The Rowdies, meanwhile, avoided the temptation to play into Nottingham's hands and stuck to a defense-first style of their own. That the Reds were without three of their best forwards -- John Robertson, Ian Wallace, and "Mr. Magic" Trevor Francis -- certainly decreased their scoring opportunities.

Nottingham took only nine shots on goal the entire game, and only three required Tampa Bay goalkeeper Winston DuBose to save. He turned way Nottingham's best chance 77 minutes into the game, stopping a one-timer off the foot of striker Gary Birtles to keep the game scoreless. The Rowdies did not fare much better offensively, taking 15 shots with only four getting on goal.


The key factor in the nature of the contest turned out to be the placement of the off-sides line, normally located on the 35-yard, but for this game placed at midfield.
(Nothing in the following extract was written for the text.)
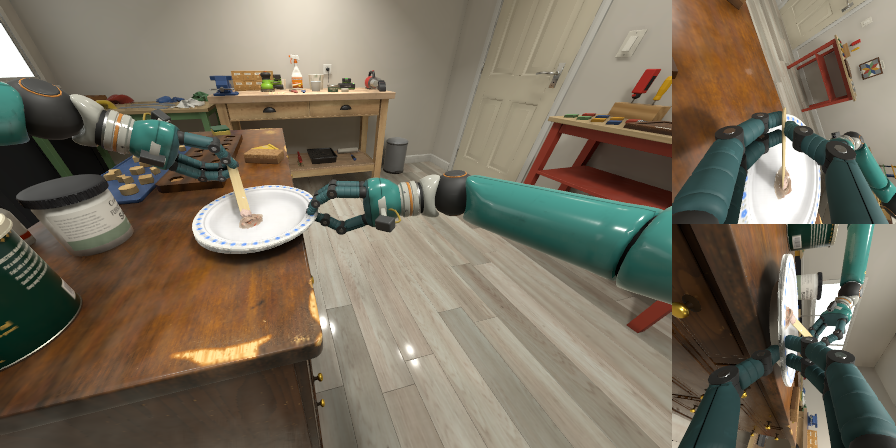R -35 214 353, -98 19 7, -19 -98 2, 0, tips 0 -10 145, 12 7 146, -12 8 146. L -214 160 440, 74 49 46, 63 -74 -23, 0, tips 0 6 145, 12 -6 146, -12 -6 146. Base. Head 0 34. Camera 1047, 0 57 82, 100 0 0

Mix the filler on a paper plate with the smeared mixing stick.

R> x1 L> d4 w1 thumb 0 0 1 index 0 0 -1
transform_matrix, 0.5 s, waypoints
"When you play with the midfield stripe as the off-sides line as we did tonight, it makes for a very defensive game," Jago said after the game.


Mike Connell agreed, saying "there is so much space behind you that you must not give a man room to run."


For their performance, the Rowdies earned plenty of accolades from Nottingham following the game.


"Tampa Bay certainly gave us a hard going-over," said Nottingham Forest head coach Peter Taylor.

"They played us out of our skin. Our players are tired and that is the way it should be. It is very competitive over here, much more than I thought it would be."


Even the fans drew raves from the visiting players.


"The fans were well-behaved," said goalkeeper Peter Shilton. "It was a nice atmosphere, especially compared to some England matches."


The Rowdies were plenty pleased with their own effort, and certainly were not lamenting the outcome.


"It's no disgrace not to score against one of the best defenses in the world," midfielder Steve Wegerle said. "Anyone who wants to moan about that game doesn't know anything about soccer."


On this historic night in Tampa, Rowdies fans were given a lesson in defensive, European-style soccer by one of the best and most-storied teams to ever visit Tampa Stadium.